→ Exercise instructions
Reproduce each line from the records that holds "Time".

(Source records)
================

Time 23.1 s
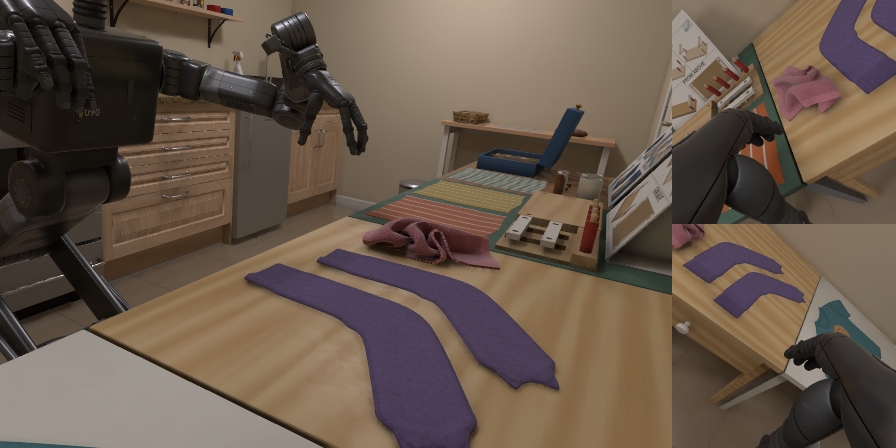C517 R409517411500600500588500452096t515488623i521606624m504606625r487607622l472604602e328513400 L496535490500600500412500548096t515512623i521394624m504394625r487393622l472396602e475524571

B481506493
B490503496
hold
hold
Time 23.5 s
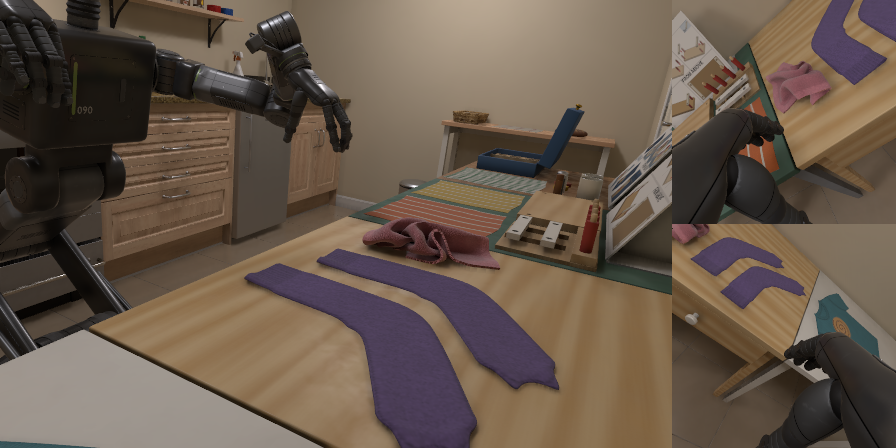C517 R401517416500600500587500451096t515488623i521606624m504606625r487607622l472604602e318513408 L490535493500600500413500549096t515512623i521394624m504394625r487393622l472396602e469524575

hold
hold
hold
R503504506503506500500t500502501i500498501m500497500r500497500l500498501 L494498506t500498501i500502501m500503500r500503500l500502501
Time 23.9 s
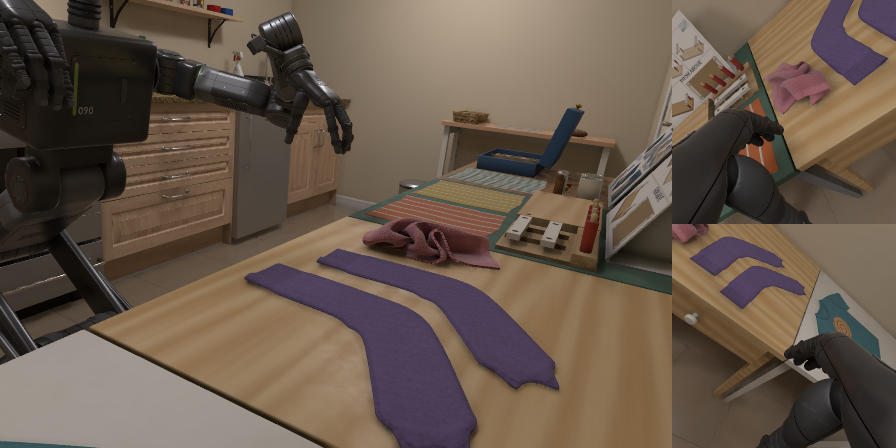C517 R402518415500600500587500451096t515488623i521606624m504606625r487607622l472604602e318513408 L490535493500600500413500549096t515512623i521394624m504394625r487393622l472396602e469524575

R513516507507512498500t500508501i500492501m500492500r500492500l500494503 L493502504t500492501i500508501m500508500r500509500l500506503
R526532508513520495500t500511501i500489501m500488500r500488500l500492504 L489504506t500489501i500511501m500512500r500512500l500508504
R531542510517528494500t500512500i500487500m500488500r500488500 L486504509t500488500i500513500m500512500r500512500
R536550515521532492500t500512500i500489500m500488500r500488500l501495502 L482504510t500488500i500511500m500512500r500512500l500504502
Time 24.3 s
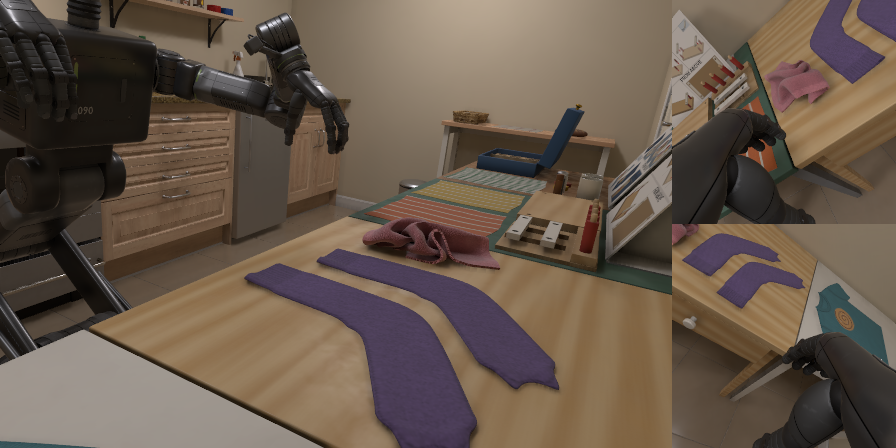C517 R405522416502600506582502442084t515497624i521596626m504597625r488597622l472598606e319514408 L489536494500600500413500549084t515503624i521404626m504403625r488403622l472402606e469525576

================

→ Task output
Time 23.1 s
Time 23.5 s
Time 23.9 s
Time 24.3 s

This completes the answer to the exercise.